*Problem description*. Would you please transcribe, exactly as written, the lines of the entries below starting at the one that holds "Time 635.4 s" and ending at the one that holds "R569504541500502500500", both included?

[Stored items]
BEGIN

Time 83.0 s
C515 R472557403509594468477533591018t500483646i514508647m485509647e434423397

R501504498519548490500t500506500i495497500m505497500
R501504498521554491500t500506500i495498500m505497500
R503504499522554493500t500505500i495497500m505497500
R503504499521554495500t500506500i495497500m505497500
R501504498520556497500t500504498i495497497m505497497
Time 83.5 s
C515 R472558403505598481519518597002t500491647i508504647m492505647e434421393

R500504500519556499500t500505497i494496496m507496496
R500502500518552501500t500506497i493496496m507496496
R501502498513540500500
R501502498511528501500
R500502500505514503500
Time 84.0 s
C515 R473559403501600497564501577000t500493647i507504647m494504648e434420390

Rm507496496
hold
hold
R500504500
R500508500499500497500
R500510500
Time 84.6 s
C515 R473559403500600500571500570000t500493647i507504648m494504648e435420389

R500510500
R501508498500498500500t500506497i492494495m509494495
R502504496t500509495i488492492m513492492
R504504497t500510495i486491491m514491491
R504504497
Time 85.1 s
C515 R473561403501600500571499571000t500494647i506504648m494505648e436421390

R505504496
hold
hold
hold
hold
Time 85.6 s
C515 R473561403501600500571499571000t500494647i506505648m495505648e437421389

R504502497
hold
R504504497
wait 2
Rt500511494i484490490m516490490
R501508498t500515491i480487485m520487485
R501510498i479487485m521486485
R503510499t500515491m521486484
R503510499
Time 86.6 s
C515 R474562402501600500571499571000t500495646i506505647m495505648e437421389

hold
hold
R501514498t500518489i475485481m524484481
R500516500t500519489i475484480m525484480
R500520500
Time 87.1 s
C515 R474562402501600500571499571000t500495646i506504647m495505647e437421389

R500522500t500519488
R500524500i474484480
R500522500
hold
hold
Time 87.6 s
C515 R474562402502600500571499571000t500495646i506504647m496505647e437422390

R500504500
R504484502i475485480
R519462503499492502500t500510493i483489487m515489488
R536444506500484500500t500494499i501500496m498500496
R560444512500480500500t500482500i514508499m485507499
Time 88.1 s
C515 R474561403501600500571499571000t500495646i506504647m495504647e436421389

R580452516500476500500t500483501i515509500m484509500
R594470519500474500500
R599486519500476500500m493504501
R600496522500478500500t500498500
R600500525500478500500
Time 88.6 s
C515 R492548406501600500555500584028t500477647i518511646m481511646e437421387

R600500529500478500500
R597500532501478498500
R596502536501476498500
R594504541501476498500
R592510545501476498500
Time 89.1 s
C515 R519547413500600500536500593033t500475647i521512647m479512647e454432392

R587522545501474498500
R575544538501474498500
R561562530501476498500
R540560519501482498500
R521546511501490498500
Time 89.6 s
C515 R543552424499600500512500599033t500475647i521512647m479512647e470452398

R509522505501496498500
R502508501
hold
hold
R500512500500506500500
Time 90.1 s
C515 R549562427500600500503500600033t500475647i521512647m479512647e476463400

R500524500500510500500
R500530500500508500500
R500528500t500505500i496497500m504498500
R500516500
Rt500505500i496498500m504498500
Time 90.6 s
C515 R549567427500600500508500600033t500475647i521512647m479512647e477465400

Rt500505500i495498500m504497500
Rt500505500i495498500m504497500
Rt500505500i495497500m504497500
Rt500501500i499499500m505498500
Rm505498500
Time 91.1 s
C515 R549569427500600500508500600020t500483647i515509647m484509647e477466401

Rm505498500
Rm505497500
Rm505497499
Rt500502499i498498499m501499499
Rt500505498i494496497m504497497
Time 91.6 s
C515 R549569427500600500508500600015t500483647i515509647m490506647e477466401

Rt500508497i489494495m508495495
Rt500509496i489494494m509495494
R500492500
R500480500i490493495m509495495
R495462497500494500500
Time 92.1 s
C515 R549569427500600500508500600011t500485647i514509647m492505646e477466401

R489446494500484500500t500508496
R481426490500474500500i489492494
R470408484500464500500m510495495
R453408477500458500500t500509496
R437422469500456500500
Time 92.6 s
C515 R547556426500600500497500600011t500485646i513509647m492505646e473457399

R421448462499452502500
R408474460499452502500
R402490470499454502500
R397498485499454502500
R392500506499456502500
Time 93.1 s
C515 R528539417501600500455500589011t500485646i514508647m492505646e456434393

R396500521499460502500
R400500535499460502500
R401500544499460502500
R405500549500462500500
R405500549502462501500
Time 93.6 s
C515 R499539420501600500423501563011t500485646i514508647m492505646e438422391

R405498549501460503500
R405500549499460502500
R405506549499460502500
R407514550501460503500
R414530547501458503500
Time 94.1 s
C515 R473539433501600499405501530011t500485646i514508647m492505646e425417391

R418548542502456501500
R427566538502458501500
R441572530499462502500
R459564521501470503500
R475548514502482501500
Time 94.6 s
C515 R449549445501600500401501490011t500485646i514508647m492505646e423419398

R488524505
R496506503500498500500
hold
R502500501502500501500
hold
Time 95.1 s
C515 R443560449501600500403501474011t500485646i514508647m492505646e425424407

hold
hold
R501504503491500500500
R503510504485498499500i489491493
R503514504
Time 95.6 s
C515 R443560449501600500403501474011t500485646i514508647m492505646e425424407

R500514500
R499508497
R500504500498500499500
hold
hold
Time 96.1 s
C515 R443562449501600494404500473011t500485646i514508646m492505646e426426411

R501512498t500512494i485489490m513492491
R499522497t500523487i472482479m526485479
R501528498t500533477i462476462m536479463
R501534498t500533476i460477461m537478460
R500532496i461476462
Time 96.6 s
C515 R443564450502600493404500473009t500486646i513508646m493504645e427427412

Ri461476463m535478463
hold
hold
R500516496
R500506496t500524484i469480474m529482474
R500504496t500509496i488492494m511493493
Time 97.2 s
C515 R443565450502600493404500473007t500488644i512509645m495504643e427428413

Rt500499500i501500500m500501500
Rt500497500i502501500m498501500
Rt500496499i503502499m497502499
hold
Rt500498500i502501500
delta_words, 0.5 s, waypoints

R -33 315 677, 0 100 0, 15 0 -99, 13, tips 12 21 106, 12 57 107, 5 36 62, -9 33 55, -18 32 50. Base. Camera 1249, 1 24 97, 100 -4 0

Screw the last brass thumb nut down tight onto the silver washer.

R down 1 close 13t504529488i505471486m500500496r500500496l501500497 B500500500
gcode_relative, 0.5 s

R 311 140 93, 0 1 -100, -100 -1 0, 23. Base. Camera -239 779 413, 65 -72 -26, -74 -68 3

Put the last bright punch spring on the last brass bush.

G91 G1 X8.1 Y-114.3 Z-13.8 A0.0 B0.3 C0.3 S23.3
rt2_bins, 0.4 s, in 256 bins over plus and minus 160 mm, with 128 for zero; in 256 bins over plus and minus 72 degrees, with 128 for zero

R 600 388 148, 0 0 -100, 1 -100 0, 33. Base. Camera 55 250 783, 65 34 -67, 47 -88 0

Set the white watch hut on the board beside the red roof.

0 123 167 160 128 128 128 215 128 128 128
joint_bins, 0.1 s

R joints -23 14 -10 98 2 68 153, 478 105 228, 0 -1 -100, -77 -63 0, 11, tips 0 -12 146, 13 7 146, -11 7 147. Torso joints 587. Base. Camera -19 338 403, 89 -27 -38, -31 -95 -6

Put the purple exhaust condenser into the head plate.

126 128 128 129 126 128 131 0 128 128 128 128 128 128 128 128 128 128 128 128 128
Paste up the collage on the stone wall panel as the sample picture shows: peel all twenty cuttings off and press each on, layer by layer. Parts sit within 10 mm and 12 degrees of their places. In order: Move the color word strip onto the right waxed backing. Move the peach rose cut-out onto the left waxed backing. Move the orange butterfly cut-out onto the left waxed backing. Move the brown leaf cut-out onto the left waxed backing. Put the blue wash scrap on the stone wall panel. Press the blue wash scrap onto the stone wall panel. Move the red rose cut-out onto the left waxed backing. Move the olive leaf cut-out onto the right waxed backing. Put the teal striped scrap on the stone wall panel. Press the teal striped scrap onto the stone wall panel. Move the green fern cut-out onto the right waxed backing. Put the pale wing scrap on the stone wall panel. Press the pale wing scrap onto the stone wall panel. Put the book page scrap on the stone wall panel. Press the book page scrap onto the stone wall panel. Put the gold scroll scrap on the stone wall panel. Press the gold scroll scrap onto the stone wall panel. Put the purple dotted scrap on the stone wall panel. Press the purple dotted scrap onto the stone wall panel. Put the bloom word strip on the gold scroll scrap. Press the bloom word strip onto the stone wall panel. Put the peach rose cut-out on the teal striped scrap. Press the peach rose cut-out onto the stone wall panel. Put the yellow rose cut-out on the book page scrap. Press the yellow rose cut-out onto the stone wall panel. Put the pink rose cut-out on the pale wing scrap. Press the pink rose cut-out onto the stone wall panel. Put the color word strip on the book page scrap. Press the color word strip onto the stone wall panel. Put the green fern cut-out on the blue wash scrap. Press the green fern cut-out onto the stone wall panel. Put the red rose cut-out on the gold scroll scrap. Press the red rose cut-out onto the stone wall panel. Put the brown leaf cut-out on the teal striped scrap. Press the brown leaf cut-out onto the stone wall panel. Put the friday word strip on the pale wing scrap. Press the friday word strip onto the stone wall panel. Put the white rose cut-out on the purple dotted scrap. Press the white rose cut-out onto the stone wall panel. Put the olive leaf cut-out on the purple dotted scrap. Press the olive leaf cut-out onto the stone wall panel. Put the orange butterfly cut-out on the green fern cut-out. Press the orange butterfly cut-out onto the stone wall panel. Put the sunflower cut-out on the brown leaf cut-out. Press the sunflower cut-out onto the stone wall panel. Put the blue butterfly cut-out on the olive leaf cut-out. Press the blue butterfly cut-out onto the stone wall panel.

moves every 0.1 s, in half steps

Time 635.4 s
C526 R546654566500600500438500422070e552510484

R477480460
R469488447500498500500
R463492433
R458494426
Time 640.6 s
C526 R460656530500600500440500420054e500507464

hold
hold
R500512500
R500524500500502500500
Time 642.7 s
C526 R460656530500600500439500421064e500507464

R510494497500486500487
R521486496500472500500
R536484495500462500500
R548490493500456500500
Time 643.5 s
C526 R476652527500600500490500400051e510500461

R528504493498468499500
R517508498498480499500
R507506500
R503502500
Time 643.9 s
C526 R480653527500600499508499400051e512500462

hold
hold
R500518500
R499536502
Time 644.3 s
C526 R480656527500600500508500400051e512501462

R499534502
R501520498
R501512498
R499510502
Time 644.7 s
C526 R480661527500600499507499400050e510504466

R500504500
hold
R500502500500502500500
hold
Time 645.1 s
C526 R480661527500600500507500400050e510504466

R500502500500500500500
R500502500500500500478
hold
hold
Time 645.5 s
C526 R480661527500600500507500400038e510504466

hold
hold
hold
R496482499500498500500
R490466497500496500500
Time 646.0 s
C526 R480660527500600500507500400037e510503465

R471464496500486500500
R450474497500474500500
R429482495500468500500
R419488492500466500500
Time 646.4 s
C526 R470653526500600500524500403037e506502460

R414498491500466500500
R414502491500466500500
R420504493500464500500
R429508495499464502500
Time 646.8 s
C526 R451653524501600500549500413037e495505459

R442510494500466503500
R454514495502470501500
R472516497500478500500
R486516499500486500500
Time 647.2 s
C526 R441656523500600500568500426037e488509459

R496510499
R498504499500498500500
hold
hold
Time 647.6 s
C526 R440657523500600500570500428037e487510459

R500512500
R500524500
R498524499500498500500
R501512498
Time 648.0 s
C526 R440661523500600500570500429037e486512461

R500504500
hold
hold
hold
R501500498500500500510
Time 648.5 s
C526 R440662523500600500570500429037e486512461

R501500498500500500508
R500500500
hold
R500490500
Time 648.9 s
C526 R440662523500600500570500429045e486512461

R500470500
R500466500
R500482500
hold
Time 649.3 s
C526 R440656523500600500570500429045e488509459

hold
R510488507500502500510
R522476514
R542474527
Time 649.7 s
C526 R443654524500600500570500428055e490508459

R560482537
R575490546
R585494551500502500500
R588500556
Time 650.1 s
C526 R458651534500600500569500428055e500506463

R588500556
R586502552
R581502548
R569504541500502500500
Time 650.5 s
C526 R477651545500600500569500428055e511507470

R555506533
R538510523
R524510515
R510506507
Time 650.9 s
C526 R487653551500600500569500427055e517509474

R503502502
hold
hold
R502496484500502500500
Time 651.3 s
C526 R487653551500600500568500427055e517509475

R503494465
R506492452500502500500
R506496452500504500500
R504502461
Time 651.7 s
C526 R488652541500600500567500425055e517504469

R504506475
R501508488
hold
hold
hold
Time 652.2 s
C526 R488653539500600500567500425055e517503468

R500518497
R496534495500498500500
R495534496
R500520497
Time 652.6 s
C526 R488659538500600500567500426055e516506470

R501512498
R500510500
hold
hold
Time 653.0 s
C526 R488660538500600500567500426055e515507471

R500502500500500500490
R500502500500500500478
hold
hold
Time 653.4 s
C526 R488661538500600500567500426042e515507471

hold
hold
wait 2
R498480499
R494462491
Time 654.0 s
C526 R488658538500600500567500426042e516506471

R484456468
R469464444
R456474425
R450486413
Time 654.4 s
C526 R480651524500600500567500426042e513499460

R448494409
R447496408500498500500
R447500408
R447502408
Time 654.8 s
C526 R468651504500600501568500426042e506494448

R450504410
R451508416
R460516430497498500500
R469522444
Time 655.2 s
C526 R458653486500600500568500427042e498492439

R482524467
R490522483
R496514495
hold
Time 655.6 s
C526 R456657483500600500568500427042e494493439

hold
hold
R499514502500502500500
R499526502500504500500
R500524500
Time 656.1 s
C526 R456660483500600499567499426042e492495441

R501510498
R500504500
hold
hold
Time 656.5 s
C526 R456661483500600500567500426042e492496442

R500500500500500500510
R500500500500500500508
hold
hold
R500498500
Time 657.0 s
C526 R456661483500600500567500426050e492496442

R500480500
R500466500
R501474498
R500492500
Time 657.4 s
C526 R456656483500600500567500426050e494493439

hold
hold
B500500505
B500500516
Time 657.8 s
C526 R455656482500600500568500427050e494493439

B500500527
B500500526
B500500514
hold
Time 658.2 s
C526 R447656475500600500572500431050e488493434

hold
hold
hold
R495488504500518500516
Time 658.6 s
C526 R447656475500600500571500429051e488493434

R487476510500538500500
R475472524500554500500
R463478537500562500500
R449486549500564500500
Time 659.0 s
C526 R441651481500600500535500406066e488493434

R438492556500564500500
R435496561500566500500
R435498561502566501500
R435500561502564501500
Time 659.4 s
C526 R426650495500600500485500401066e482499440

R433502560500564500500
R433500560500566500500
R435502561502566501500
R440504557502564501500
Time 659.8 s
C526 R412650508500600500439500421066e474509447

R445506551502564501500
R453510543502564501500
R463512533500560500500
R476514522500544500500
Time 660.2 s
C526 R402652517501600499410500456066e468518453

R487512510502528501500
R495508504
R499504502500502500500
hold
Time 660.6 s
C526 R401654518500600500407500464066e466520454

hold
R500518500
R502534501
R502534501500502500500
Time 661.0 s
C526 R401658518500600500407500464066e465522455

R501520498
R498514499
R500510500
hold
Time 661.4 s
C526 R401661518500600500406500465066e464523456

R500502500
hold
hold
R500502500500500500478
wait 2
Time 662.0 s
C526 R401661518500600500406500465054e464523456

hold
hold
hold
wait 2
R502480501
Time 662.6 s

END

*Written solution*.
Time 635.4 s
C526 R546654566500600500438500422070e552510484

R477480460
R469488447500498500500
R463492433
R458494426
Time 640.6 s
C526 R460656530500600500440500420054e500507464

hold
hold
R500512500
R500524500500502500500
Time 642.7 s
C526 R460656530500600500439500421064e500507464

R510494497500486500487
R521486496500472500500
R536484495500462500500
R548490493500456500500
Time 643.5 s
C526 R476652527500600500490500400051e510500461

R528504493498468499500
R517508498498480499500
R507506500
R503502500
Time 643.9 s
C526 R480653527500600499508499400051e512500462

hold
hold
R500518500
R499536502
Time 644.3 s
C526 R480656527500600500508500400051e512501462

R499534502
R501520498
R501512498
R499510502
Time 644.7 s
C526 R480661527500600499507499400050e510504466

R500504500
hold
R500502500500502500500
hold
Time 645.1 s
C526 R480661527500600500507500400050e510504466

R500502500500500500500
R500502500500500500478
hold
hold
Time 645.5 s
C526 R480661527500600500507500400038e510504466

hold
hold
hold
R496482499500498500500
R490466497500496500500
Time 646.0 s
C526 R480660527500600500507500400037e510503465

R471464496500486500500
R450474497500474500500
R429482495500468500500
R419488492500466500500
Time 646.4 s
C526 R470653526500600500524500403037e506502460

R414498491500466500500
R414502491500466500500
R420504493500464500500
R429508495499464502500
Time 646.8 s
C526 R451653524501600500549500413037e495505459

R442510494500466503500
R454514495502470501500
R472516497500478500500
R486516499500486500500
Time 647.2 s
C526 R441656523500600500568500426037e488509459

R496510499
R498504499500498500500
hold
hold
Time 647.6 s
C526 R440657523500600500570500428037e487510459

R500512500
R500524500
R498524499500498500500
R501512498
Time 648.0 s
C526 R440661523500600500570500429037e486512461

R500504500
hold
hold
hold
R501500498500500500510
Time 648.5 s
C526 R440662523500600500570500429037e486512461

R501500498500500500508
R500500500
hold
R500490500
Time 648.9 s
C526 R440662523500600500570500429045e486512461

R500470500
R500466500
R500482500
hold
Time 649.3 s
C526 R440656523500600500570500429045e488509459

hold
R510488507500502500510
R522476514
R542474527
Time 649.7 s
C526 R443654524500600500570500428055e490508459

R560482537
R575490546
R585494551500502500500
R588500556
Time 650.1 s
C526 R458651534500600500569500428055e500506463

R588500556
R586502552
R581502548
R569504541500502500500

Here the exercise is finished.